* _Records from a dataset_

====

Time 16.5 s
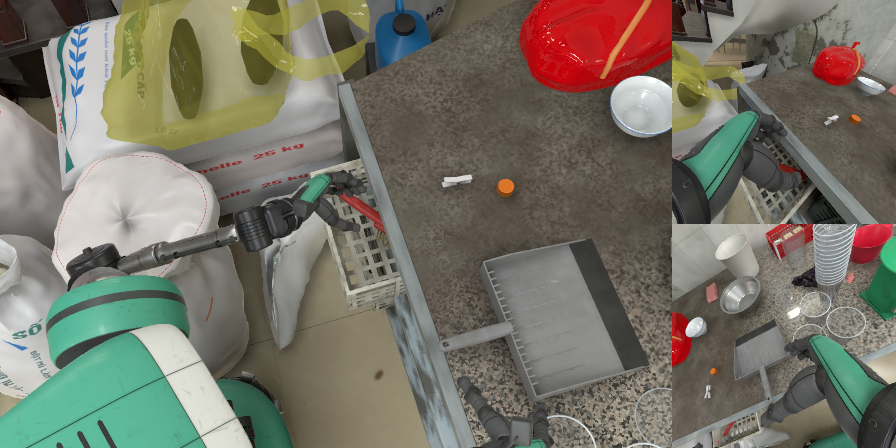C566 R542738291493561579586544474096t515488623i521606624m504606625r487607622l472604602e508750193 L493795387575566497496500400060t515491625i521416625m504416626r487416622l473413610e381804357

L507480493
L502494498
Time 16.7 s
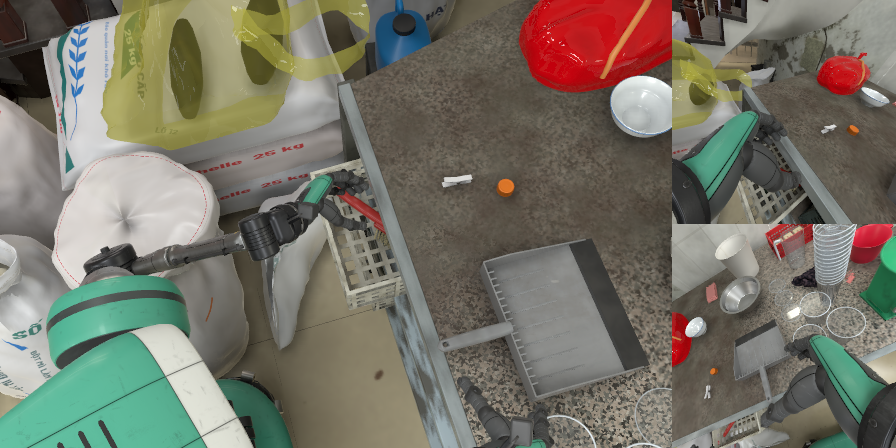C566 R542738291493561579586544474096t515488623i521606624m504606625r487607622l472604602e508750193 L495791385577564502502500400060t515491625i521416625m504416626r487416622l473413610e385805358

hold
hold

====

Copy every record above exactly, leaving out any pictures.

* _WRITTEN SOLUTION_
Time 16.5 s
C566 R542738291493561579586544474096t515488623i521606624m504606625r487607622l472604602e508750193 L493795387575566497496500400060t515491625i521416625m504416626r487416622l473413610e381804357

L507480493
L502494498
Time 16.7 s
C566 R542738291493561579586544474096t515488623i521606624m504606625r487607622l472604602e508750193 L495791385577564502502500400060t515491625i521416625m504416626r487416622l473413610e385805358

hold
hold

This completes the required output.